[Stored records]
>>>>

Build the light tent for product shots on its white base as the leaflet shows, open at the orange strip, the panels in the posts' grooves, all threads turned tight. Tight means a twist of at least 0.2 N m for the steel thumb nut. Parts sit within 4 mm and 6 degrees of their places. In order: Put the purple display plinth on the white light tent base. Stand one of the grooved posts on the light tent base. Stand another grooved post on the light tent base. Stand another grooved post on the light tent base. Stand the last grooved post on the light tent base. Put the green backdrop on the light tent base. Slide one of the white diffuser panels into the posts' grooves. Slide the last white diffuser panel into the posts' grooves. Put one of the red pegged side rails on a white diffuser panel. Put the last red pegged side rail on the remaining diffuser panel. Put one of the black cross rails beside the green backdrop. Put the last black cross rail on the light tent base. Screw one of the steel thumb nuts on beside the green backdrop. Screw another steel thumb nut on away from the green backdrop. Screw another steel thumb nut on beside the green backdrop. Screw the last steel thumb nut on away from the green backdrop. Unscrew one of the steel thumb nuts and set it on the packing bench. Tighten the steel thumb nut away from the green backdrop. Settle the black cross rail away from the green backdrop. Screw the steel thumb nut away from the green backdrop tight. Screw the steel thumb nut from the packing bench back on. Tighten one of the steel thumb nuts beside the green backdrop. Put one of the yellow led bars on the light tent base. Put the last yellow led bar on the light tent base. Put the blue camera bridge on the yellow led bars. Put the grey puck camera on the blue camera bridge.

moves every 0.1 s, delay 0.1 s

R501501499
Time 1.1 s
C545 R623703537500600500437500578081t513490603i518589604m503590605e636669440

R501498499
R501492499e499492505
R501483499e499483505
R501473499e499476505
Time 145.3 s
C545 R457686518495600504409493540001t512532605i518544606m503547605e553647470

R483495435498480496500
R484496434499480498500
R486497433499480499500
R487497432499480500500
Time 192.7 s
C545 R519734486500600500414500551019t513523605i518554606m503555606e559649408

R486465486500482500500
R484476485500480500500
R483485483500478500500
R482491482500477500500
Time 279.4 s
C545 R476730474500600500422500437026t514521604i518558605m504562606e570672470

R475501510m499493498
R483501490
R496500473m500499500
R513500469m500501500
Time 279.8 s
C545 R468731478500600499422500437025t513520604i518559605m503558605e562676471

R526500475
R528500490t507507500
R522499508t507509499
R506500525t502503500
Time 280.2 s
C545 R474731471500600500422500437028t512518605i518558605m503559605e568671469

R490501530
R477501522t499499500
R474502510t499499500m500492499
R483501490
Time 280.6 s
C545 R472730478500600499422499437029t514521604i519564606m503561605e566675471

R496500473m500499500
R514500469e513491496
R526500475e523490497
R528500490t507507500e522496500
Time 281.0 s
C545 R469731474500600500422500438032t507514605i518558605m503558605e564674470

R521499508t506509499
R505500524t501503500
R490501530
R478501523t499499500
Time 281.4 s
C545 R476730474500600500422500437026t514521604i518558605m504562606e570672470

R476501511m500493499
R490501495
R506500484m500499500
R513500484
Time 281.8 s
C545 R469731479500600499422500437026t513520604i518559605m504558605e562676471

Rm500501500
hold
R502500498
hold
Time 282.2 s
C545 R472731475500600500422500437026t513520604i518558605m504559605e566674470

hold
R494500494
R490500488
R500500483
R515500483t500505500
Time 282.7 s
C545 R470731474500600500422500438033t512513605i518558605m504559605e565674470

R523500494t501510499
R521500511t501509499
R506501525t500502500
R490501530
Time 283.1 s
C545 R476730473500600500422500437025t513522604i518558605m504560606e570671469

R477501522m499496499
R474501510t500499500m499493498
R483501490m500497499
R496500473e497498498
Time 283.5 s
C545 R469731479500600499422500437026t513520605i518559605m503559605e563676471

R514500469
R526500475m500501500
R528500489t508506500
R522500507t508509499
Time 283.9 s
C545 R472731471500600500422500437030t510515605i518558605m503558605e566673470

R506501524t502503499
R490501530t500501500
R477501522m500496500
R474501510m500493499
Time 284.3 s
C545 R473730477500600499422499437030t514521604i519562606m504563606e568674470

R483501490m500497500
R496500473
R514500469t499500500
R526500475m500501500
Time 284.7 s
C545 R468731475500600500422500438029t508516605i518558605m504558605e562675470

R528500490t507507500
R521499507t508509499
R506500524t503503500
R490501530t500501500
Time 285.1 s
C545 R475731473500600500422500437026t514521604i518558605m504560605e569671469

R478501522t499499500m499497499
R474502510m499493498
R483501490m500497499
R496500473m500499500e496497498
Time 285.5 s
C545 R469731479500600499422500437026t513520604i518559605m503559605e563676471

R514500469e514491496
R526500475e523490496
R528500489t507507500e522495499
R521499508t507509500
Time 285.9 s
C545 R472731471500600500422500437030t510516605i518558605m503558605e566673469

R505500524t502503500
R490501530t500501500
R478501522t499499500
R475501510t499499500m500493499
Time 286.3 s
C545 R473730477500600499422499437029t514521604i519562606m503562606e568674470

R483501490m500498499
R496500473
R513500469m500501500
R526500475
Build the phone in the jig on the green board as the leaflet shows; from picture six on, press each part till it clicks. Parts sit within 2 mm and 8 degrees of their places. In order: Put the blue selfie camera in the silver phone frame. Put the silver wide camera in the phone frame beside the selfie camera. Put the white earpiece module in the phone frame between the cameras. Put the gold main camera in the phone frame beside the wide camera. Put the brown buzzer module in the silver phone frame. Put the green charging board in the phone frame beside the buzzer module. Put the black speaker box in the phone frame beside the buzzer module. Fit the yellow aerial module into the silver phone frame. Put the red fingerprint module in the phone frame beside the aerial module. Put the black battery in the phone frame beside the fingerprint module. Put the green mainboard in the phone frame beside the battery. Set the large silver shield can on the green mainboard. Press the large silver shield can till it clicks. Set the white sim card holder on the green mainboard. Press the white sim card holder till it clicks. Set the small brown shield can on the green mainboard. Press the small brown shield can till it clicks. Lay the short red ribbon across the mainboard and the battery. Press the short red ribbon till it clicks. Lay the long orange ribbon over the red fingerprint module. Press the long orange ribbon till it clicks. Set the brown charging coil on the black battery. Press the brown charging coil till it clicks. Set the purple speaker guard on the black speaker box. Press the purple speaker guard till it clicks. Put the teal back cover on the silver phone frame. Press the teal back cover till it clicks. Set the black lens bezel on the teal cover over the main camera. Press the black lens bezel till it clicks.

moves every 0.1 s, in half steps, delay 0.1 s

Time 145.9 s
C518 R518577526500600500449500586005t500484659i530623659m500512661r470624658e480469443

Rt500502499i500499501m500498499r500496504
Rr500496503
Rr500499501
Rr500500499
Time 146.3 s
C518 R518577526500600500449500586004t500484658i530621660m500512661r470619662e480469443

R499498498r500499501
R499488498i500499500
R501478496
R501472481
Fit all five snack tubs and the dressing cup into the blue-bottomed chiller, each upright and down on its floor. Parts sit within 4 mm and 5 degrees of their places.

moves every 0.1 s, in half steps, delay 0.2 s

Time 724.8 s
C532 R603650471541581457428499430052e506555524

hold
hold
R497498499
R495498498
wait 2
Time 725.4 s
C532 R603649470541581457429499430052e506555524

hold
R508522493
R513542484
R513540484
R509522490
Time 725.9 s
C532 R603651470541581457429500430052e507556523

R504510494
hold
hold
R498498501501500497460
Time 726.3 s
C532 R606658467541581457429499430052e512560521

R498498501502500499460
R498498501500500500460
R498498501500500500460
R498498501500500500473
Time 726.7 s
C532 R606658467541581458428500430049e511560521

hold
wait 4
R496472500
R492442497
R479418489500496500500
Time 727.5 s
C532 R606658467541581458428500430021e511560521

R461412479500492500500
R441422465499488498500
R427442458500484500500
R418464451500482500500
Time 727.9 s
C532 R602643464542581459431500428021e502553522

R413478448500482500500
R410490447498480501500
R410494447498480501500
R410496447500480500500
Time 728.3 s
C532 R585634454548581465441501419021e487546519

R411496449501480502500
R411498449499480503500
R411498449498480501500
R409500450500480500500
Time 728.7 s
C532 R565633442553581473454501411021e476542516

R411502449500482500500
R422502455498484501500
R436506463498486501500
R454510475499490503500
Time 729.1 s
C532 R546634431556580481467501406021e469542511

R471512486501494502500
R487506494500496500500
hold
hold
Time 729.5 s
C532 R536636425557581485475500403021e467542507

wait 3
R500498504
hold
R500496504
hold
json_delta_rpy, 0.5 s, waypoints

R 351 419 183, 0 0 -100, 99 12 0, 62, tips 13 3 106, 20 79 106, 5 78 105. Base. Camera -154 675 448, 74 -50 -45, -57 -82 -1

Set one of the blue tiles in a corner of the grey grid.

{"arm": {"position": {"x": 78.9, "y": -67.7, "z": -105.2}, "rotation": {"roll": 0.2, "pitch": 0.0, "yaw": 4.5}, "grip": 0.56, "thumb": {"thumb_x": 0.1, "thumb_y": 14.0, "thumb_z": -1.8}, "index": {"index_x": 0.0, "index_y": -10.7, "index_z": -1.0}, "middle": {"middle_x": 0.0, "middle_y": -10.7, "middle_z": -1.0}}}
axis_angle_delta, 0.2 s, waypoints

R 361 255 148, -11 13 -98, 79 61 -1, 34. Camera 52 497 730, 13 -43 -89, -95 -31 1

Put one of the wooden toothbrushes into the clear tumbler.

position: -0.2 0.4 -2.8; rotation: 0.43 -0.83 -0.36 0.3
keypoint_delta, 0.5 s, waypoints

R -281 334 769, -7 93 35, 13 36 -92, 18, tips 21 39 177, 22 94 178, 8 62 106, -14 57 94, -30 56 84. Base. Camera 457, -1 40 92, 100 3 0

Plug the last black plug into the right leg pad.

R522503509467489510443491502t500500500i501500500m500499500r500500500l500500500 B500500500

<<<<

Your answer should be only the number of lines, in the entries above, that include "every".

3